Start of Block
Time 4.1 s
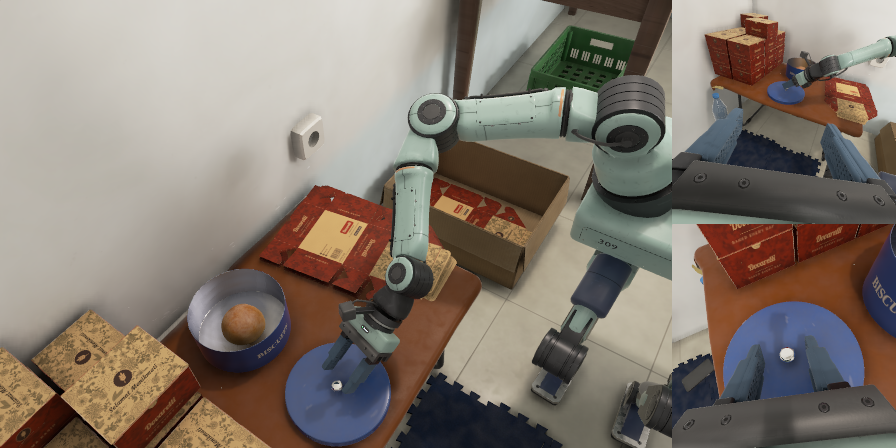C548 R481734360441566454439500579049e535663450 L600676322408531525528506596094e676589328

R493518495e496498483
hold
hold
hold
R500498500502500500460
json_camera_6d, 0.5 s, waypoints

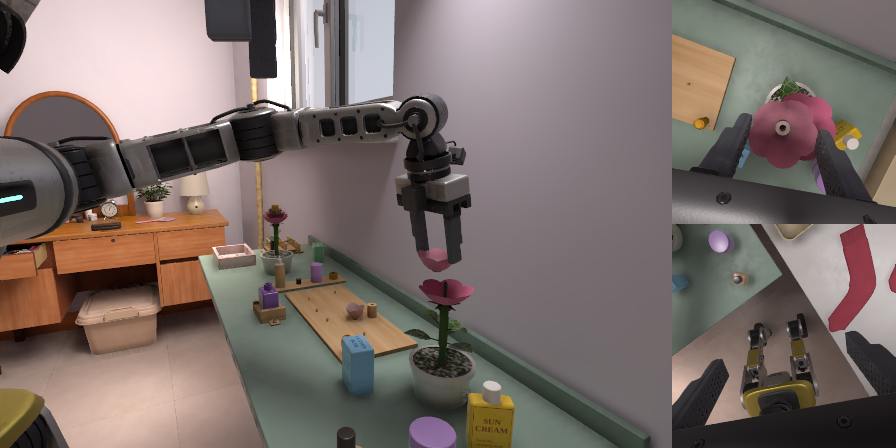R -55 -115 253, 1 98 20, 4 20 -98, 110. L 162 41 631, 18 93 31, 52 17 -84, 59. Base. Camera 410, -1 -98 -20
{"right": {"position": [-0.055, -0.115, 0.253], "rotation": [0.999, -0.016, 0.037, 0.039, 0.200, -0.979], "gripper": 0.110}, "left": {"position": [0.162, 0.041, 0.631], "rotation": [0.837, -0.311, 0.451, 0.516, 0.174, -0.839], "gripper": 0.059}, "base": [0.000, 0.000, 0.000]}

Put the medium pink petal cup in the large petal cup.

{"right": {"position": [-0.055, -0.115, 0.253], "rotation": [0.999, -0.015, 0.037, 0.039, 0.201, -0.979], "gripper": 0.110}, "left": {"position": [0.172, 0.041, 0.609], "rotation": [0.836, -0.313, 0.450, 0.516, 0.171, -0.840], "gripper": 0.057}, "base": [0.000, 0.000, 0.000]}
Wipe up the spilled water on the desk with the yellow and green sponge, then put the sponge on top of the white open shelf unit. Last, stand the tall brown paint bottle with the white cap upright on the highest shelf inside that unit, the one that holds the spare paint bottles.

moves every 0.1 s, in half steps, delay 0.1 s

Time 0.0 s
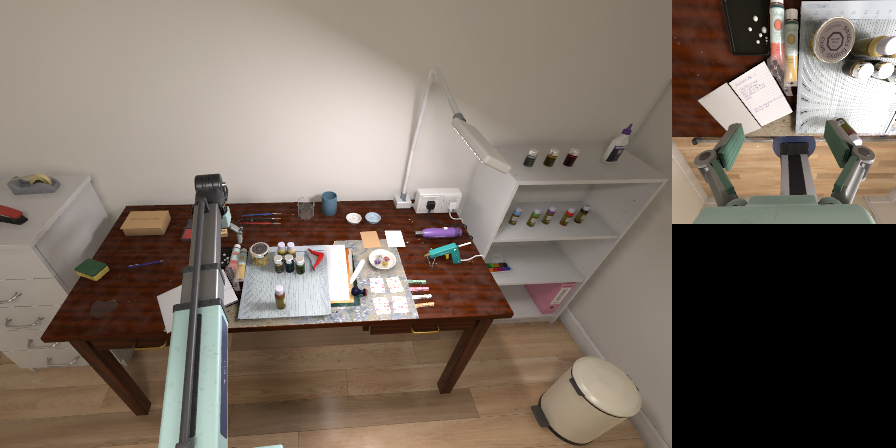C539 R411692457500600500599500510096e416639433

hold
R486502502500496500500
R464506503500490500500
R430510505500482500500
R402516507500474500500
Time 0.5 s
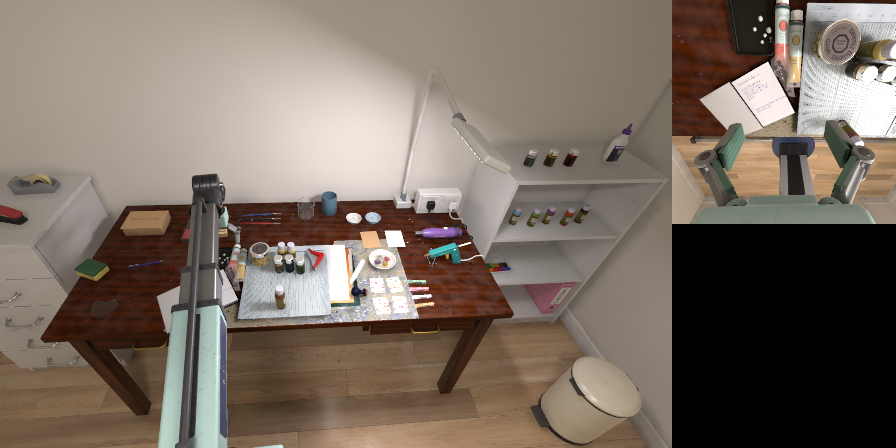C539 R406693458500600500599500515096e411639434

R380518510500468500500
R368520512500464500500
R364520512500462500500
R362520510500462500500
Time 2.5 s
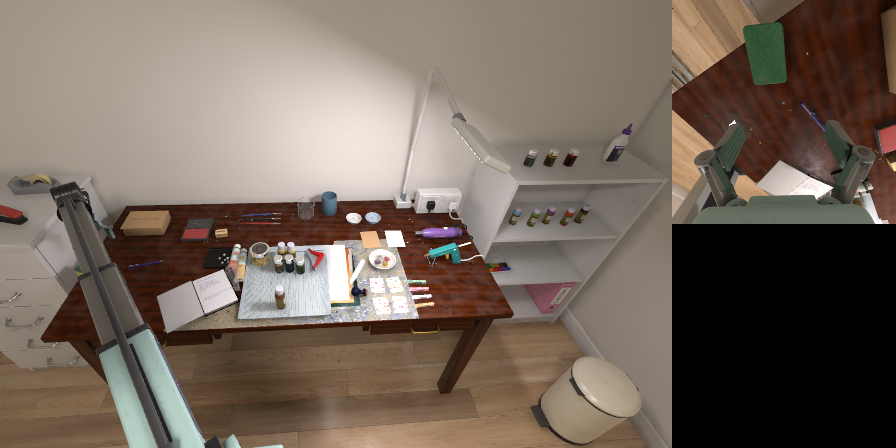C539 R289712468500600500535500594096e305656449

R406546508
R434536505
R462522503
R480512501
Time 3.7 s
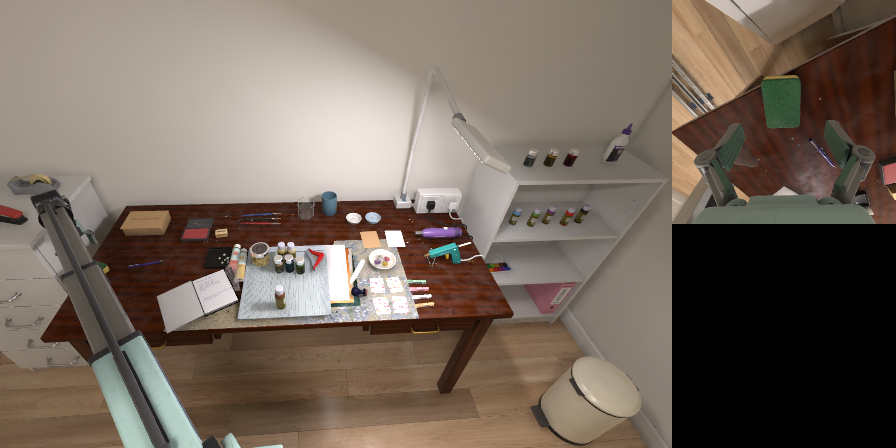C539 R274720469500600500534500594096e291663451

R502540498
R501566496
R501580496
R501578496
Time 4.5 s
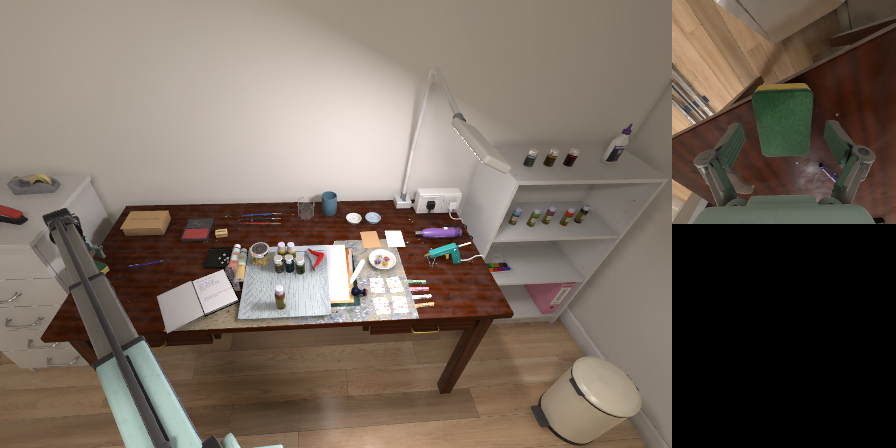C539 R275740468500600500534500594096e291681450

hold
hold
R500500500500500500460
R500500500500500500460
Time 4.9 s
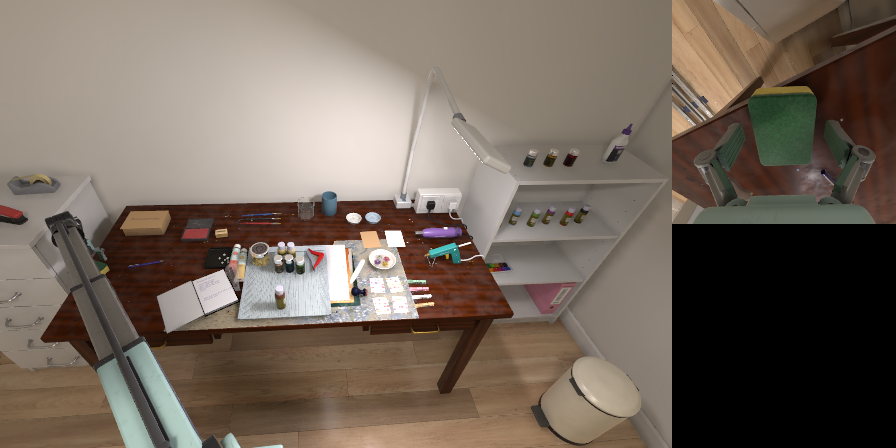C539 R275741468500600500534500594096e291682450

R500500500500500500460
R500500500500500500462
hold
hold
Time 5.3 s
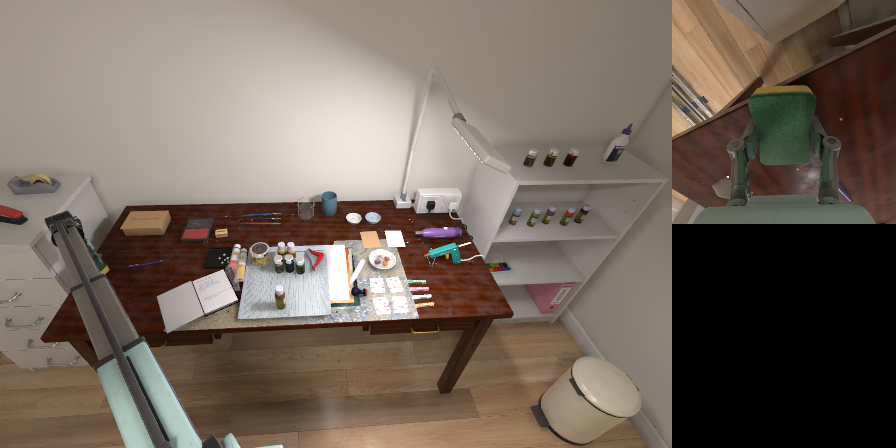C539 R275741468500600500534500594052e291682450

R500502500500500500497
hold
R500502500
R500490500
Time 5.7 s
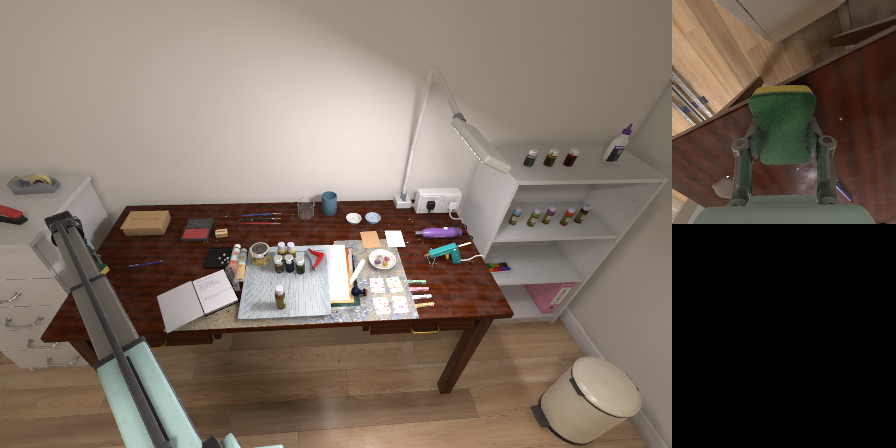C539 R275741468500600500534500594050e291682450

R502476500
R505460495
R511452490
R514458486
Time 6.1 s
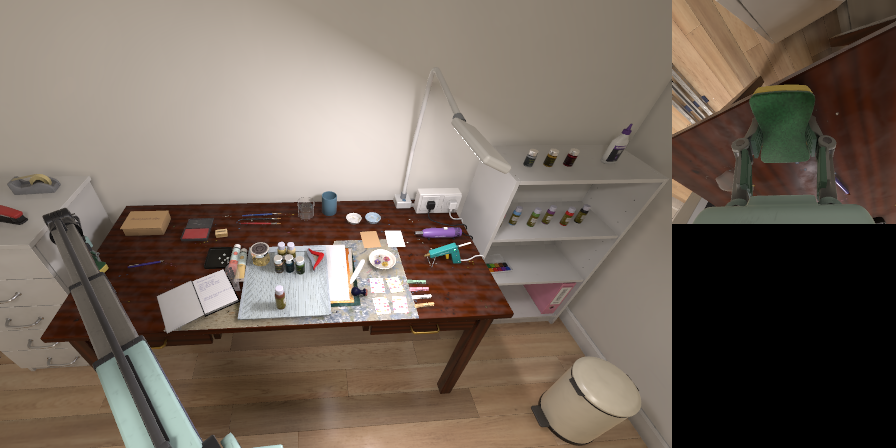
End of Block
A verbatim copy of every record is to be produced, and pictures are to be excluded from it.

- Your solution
Time 4.1 s
C548 R481734360441566454439500579049e535663450 L600676322408531525528506596094e676589328

R493518495e496498483
hold
hold
hold
R500498500502500500460
json_camera_6d, 0.5 s, waypoints

R -55 -115 253, 1 98 20, 4 20 -98, 110. L 162 41 631, 18 93 31, 52 17 -84, 59. Base. Camera 410, -1 -98 -20
{"right": {"position": [-0.055, -0.115, 0.253], "rotation": [0.999, -0.016, 0.037, 0.039, 0.200, -0.979], "gripper": 0.110}, "left": {"position": [0.162, 0.041, 0.631], "rotation": [0.837, -0.311, 0.451, 0.516, 0.174, -0.839], "gripper": 0.059}, "base": [0.000, 0.000, 0.000]}

Put the medium pink petal cup in the large petal cup.

{"right": {"position": [-0.055, -0.115, 0.253], "rotation": [0.999, -0.015, 0.037, 0.039, 0.201, -0.979], "gripper": 0.110}, "left": {"position": [0.172, 0.041, 0.609], "rotation": [0.836, -0.313, 0.450, 0.516, 0.171, -0.840], "gripper": 0.057}, "base": [0.000, 0.000, 0.000]}
Wipe up the spilled water on the desk with the yellow and green sponge, then put the sponge on top of the white open shelf unit. Last, stand the tall brown paint bottle with the white cap upright on the highest shelf inside that unit, the one that holds the spare paint bottles.

moves every 0.1 s, in half steps, delay 0.1 s

Time 0.0 s
C539 R411692457500600500599500510096e416639433

hold
R486502502500496500500
R464506503500490500500
R430510505500482500500
R402516507500474500500
Time 0.5 s
C539 R406693458500600500599500515096e411639434

R380518510500468500500
R368520512500464500500
R364520512500462500500
R362520510500462500500
Time 2.5 s
C539 R289712468500600500535500594096e305656449

R406546508
R434536505
R462522503
R480512501
Time 3.7 s
C539 R274720469500600500534500594096e291663451

R502540498
R501566496
R501580496
R501578496
Time 4.5 s
C539 R275740468500600500534500594096e291681450

hold
hold
R500500500500500500460
R500500500500500500460
Time 4.9 s
C539 R275741468500600500534500594096e291682450

R500500500500500500460
R500500500500500500462
hold
hold
Time 5.3 s
C539 R275741468500600500534500594052e291682450

R500502500500500500497
hold
R500502500
R500490500
Time 5.7 s
C539 R275741468500600500534500594050e291682450

R502476500
R505460495
R511452490
R514458486
Time 6.1 s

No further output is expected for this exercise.